U.S. consumer spending remains healthy too, as does sentiment. A widely tracked measure of current consumer sentiment rose in October to its highest level in nearly 17 years, pushed by Americans' favorable view of the job market.
"The U.S. consumer continues to feel positive about future prospects for their personal finances and employment," David Nelms, chief executive of Discover Financial Services, told investors in late October.
But the stronger global economy also is pushing up costs for many companies -- from fuel and commodities to labor -- restraining the degree to which companies can generate higher profits on improved sales.
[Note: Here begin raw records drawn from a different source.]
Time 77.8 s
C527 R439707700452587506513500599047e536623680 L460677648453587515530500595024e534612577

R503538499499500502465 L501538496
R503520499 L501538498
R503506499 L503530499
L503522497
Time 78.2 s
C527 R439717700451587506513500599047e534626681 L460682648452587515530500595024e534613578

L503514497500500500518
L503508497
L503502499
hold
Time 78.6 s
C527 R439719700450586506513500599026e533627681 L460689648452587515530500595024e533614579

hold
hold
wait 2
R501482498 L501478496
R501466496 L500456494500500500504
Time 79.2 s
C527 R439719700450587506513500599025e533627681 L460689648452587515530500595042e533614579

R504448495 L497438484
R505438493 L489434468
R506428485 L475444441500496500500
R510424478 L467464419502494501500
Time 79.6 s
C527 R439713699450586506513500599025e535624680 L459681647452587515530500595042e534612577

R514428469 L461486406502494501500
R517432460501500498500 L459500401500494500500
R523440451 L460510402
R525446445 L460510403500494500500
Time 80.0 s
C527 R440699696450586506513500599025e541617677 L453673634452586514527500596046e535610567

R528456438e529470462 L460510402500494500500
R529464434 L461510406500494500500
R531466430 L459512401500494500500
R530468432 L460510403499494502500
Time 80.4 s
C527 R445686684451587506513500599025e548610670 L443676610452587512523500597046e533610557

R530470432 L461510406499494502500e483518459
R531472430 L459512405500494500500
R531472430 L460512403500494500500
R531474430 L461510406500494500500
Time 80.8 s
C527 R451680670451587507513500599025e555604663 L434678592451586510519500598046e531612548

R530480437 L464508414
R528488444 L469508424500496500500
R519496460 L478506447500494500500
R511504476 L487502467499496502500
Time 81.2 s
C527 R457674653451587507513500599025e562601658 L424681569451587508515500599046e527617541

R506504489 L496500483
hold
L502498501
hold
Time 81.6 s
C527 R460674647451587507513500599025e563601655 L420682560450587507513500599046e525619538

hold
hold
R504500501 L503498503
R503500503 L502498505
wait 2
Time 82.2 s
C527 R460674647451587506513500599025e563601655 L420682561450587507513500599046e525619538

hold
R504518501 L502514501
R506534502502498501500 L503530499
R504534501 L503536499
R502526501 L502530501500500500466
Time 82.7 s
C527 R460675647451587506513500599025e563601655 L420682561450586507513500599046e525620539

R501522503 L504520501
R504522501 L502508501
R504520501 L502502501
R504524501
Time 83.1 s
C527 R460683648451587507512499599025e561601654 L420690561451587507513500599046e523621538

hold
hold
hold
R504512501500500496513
Both Southwest Airlines Co. and American Airlines Group Inc. said rising fuel and labor costs partly offset stable pricing and solid demand for leisure and business travel. American Airlines executives said they expect fuel prices to continue to rise in the fourth quarter, but expressed optimism that the airline could raise prices.
"We're big consumers of fuel, so fuel spikes could have an impact," American CEO Doug Parker told investors on Oct. 26. "But if it's just increases, given where we are, I think what you'd see is fares rise to levels that offset much of the fuel price increase."
Globally, crude oil prices reached about $60 a barrel, close to a 52-week high and up about $15 since June, while U.S. prices remained about $54, thanks to higher inventories in the U.S.
Companies reported other commodity price increases as well. Packaging Corp. of America, which makes a variety of cardboard for boxes, said it expects energy, wood and some key chemical costs to rise, along with freight shipping and energy costs.
Packaging Corp. also cited higher labor costs in the latest quarter. Martin Marietta Materials Inc., a gravel and sand supplier, said tight labor markets have led to project delays and are limiting significant increases in construction activity.
But overall, economist say rising labor costs alone aren't cause for worry, thanks to an uptick in productivity in the U.S. The cost of labor relative to goods and services produced is edging up, but slowly.
"What you really care about is cost per widget," said Kathy Bostjancic, chief financial economist for Oxford Economics. "Even if your cost is going up, if you're producing more widgets, that's fine."